Le dix août deux mille cinq, il fait une chaleur infernale au manoir. Le seul endroit où il reste encore un peu de fraîcheur, est la salle aux marbres. Je vais y prendre repos. Allongée à même le sol immaculé de blanc, je regarde les fresques du plafond. Les chérubins s’étalent avec grâce, dans leur paradis d’huiles et de peintures. Mon petit corps de femme bouge au rythme de ma respiration. Mes bruns cheveux moites et salés reposent sur le sol, autour de ma pâle figure. Il n’y a pas un souffle d’air, pas un bruit, dans la grande maison. Le silence possède l’espace.
Il s’approche, la langue pendante et le poil humide de transpiration. Le chien jaune s’arrête. Il est tout près de moi et me regarde. Ses grands yeux caramel me questionnent. « Viens lui dis-je ! Je suis toute aussi mouillée que toi. Tu ne risques pas de me gêner. » Nous dormons épuisés par cette chaleur caniculaire. L’un contre l’autre nos souffles se rejoignent, dans le calme paisible de l’après-midi.
Il tremble, se débat, il rêve mon chien jaune. Il me réveille. L’écume pend à l’une de ses babines. Je souris de sa bêtise. Et puis de la mienne. Il rêve et alors je ne vois pas ce qu’il y a d’amusant. Moi je rêve aussi non ? Quelque chose longe les murs blancs de la salle aux marbres. Ce sont les rayons du crépuscule, il est tard. Je me lève et le chien jaune rêve toujours. L’extérieur m’appelle ! La nature est calme est fraîche, je dois sortir.
Au dehors le soleil explose tel un cœur rougeoyant ! La beauté de l’instant me donne le vertige. J’ai encore oublié de déjeuner ! Aucune importance j’ai besoin de me ressourcer.
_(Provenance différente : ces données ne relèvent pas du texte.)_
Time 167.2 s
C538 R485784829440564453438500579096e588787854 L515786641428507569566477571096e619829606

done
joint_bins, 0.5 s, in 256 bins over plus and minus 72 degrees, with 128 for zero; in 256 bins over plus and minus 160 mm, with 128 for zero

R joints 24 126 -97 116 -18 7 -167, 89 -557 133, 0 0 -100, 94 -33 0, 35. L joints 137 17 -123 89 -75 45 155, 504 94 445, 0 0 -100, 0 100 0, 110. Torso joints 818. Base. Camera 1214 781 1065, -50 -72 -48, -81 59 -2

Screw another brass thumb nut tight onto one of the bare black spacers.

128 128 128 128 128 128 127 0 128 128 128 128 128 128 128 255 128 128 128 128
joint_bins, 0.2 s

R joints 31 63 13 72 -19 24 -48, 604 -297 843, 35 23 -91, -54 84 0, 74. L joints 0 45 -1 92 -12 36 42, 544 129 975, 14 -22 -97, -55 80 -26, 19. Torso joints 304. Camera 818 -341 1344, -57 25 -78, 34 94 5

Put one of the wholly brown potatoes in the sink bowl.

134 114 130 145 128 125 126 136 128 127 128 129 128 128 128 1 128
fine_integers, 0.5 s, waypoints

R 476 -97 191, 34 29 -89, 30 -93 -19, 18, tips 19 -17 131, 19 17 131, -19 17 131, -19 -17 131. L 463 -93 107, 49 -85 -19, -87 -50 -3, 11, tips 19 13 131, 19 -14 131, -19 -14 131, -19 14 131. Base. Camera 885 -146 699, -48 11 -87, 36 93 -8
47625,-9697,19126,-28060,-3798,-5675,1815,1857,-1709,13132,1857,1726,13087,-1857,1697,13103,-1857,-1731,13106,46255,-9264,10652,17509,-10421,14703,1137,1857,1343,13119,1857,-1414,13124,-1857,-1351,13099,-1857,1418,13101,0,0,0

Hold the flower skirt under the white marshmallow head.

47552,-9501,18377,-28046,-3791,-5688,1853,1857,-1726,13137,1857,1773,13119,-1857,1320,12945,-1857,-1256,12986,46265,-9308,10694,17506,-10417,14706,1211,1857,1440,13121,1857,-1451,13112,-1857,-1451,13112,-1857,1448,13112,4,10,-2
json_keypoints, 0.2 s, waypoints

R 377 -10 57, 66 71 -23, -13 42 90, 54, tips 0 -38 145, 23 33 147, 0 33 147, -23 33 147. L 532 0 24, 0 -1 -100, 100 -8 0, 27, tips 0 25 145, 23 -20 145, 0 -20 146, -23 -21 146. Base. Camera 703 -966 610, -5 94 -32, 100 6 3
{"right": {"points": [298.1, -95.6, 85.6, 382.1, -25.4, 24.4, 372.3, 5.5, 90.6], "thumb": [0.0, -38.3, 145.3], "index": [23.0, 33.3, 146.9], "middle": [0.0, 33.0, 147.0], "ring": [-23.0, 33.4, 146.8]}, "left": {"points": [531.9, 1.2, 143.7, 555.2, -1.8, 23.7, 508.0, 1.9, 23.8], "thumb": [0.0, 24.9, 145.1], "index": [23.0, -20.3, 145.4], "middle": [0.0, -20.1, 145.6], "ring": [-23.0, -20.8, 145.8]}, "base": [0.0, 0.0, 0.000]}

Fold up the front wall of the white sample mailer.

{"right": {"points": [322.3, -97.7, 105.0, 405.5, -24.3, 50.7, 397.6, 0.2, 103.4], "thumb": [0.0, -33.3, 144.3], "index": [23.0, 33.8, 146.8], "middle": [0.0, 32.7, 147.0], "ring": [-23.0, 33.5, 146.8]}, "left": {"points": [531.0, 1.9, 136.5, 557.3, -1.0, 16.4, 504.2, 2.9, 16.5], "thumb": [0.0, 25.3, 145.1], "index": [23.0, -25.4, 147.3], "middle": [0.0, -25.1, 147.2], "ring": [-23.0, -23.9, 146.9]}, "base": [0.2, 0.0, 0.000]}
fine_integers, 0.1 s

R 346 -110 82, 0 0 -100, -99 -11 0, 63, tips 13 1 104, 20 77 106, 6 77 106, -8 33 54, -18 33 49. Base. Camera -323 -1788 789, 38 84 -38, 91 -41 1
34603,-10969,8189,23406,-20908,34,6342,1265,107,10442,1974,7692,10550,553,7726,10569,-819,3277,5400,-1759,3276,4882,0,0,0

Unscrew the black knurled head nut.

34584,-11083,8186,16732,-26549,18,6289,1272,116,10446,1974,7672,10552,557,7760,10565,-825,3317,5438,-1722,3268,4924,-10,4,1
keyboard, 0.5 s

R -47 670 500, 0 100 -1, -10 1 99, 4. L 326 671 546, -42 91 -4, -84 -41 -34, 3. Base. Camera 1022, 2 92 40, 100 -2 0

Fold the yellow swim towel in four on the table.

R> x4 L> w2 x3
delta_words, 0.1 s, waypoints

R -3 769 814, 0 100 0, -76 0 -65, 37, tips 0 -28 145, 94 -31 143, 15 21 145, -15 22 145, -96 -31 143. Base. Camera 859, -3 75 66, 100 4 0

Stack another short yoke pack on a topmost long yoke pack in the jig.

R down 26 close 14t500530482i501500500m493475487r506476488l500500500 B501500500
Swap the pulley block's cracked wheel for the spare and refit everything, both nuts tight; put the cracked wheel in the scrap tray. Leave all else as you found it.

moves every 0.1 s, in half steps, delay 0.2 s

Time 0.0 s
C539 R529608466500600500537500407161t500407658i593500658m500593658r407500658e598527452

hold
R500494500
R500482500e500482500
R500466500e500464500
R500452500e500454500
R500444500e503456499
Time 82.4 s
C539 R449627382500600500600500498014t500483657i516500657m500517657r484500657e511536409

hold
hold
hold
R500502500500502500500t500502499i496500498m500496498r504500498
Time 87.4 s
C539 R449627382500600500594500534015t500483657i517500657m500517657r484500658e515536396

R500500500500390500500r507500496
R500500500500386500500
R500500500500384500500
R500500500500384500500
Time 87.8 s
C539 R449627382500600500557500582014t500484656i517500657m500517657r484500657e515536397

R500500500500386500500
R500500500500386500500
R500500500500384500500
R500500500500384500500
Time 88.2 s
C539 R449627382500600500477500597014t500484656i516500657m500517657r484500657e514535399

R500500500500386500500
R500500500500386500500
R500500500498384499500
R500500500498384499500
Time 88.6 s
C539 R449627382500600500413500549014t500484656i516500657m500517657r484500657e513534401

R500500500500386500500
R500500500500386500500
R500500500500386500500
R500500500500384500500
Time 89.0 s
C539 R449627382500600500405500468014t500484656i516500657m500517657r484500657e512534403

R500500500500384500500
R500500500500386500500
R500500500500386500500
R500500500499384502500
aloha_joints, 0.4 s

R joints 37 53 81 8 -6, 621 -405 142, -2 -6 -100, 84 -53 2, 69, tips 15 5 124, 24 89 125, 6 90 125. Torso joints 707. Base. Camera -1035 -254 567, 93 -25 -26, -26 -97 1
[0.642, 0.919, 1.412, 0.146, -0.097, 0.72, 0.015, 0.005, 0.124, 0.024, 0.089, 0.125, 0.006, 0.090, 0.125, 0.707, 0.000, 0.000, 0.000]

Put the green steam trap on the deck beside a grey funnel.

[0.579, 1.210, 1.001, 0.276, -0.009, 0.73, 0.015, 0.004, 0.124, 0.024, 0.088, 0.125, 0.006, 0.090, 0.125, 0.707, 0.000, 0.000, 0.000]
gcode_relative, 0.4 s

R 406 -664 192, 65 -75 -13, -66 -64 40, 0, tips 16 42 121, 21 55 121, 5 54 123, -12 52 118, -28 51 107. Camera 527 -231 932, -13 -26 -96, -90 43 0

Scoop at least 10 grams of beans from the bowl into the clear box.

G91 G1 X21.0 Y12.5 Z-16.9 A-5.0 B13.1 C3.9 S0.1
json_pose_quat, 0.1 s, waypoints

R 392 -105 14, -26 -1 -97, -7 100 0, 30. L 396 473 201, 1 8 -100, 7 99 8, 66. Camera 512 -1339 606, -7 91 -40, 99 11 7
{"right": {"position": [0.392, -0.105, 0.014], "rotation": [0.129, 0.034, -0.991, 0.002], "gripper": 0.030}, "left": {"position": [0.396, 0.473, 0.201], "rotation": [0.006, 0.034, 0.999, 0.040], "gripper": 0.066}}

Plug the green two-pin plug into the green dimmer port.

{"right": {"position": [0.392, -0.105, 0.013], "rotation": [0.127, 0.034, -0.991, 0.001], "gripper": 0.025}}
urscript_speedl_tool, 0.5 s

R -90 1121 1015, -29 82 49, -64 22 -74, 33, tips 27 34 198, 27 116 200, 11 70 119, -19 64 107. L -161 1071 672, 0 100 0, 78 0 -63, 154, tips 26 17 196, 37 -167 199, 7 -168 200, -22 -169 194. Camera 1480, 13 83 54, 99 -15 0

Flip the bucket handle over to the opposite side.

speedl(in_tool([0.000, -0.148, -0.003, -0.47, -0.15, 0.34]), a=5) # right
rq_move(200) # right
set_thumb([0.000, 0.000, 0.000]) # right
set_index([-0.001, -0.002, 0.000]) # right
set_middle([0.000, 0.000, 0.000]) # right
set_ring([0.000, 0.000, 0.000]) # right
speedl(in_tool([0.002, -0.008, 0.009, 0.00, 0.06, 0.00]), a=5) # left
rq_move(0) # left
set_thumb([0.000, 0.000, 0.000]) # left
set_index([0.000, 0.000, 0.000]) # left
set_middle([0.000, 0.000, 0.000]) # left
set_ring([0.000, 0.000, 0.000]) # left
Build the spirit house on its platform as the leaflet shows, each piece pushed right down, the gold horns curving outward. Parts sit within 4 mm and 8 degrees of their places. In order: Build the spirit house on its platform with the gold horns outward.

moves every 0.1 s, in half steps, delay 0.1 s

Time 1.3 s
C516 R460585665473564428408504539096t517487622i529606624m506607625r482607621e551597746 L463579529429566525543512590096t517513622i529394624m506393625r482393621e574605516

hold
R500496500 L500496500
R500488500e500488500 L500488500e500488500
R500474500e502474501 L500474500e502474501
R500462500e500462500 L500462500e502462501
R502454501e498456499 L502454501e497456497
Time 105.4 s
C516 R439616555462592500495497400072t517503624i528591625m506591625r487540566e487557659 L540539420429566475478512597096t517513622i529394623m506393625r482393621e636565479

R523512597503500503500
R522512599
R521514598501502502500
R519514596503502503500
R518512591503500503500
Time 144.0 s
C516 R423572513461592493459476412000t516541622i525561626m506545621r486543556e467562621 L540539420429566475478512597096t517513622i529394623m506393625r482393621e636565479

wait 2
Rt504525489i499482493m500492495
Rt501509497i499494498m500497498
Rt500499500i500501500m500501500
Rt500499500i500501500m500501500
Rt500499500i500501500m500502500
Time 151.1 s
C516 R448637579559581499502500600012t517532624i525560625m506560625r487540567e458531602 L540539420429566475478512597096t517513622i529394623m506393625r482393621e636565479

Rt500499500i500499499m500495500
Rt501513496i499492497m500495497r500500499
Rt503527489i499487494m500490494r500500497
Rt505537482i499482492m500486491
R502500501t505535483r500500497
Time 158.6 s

Retrouver mes marques animales, dans ce monde végétal. Je marche. Mes pieds nus et fins écrasent l’herbe du jardin. Il fait si doux. Derrière il y a cette femme. Cette inconnue qui veille chaque soir sous le vieux tilleul. Il n’y a que moi qui la vois. Je lui tourne le dos et me dirige vers le sous-bois.
Les dernières feuilles de l’automne craquent joyeusement à chacun de mes pas. La terre de la forêt est sombre et chaude, c’est agréable. Et puis mon obscur instinct ressent son aura. Il est là ce pouvoir maudit et ancien ! Il rôde tel un prédateur dans l’air du soir ! Un instant j’écoute sa musique maléfique. Mon besoin animal reprend rapidement le dessus. La nature m’appelle.
Ce parfum enivrant, si sucré et si doux à la fois. Il est comme la proie, que je deviens inconsciemment ! Je repousse cette idée, comme celle de la peur ! On ne peut craindre la nature dans la forêt, comme une araignée dans une maison. Ce goût, ce parfum vite, ne plus réfléchir. Enfin je les trouve au pied du chêne. Ses demoiselles si fragiles, au violet d’une fleur. A pleines mains je les arrache ! Je les colle à ma figure brûlante, je les respire plusieurs fois ! Ça y est la fièvre est passée. Mais pas la présence !
Elle se retourne, il la domine de tout son être. Dans son innocent regard on peut lire horreur ! Elle est prise au piège ! Sur ses lèvres de satin se lit défi, c’est le vampire. Il se met à genoux pour être à la hauteur de l’adolescente. Ses longs cheveux englobent son visage, tel un voile mystérieux. Etrangement, ils ont gardé la blondeur de l’enfance. Il laisse ses longs doigts pâles, s’approcher de la jeune fille. Il veut la toucher. Celle-ci crie, recule. Elle refuse ce contact ! Les violettes referment leurs sombres corolles, l’obscurité devient fatale.